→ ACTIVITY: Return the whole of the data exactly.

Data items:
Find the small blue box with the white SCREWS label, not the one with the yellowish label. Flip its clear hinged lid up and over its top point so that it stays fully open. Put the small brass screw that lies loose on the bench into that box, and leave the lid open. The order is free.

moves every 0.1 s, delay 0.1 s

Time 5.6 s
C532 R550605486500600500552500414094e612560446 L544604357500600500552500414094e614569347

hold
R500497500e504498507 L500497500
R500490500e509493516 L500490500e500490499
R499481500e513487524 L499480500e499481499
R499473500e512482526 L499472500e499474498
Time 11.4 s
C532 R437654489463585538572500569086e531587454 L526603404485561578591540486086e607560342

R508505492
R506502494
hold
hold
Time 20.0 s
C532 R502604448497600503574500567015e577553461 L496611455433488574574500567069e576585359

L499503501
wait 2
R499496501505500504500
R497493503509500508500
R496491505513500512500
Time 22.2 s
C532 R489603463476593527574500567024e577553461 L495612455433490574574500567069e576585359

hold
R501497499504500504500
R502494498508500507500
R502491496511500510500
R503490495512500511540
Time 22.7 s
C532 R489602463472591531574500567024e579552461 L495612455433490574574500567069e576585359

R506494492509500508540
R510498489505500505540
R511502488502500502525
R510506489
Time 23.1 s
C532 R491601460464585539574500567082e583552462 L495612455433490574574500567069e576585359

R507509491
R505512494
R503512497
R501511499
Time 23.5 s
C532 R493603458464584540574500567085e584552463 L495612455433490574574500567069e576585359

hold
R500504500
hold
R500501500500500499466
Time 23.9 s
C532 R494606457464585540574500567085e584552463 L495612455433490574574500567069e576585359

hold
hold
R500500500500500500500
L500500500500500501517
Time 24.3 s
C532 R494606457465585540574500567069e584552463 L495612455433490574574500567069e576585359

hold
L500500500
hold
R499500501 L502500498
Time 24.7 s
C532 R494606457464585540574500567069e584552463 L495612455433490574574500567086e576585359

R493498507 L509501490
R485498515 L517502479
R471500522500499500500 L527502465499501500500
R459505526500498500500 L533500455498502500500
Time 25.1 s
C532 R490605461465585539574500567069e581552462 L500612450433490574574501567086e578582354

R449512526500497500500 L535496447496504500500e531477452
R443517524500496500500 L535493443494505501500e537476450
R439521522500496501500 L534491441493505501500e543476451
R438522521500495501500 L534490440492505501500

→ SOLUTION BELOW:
Find the small blue box with the white SCREWS label, not the one with the yellowish label. Flip its clear hinged lid up and over its top point so that it stays fully open. Put the small brass screw that lies loose on the bench into that box, and leave the lid open. The order is free.

moves every 0.1 s, delay 0.1 s

Time 5.6 s
C532 R550605486500600500552500414094e612560446 L544604357500600500552500414094e614569347

hold
R500497500e504498507 L500497500
R500490500e509493516 L500490500e500490499
R499481500e513487524 L499480500e499481499
R499473500e512482526 L499472500e499474498
Time 11.4 s
C532 R437654489463585538572500569086e531587454 L526603404485561578591540486086e607560342

R508505492
R506502494
hold
hold
Time 20.0 s
C532 R502604448497600503574500567015e577553461 L496611455433488574574500567069e576585359

L499503501
wait 2
R499496501505500504500
R497493503509500508500
R496491505513500512500
Time 22.2 s
C532 R489603463476593527574500567024e577553461 L495612455433490574574500567069e576585359

hold
R501497499504500504500
R502494498508500507500
R502491496511500510500
R503490495512500511540
Time 22.7 s
C532 R489602463472591531574500567024e579552461 L495612455433490574574500567069e576585359

R506494492509500508540
R510498489505500505540
R511502488502500502525
R510506489
Time 23.1 s
C532 R491601460464585539574500567082e583552462 L495612455433490574574500567069e576585359

R507509491
R505512494
R503512497
R501511499
Time 23.5 s
C532 R493603458464584540574500567085e584552463 L495612455433490574574500567069e576585359

hold
R500504500
hold
R500501500500500499466
Time 23.9 s
C532 R494606457464585540574500567085e584552463 L495612455433490574574500567069e576585359

hold
hold
R500500500500500500500
L500500500500500501517
Time 24.3 s
C532 R494606457465585540574500567069e584552463 L495612455433490574574500567069e576585359

hold
L500500500
hold
R499500501 L502500498
Time 24.7 s
C532 R494606457464585540574500567069e584552463 L495612455433490574574500567086e576585359

R493498507 L509501490
R485498515 L517502479
R471500522500499500500 L527502465499501500500
R459505526500498500500 L533500455498502500500
Time 25.1 s
C532 R490605461465585539574500567069e581552462 L500612450433490574574501567086e578582354

R449512526500497500500 L535496447496504500500e531477452
R443517524500496500500 L535493443494505501500e537476450
R439521522500496501500 L534491441493505501500e543476451
R438522521500495501500 L534490440492505501500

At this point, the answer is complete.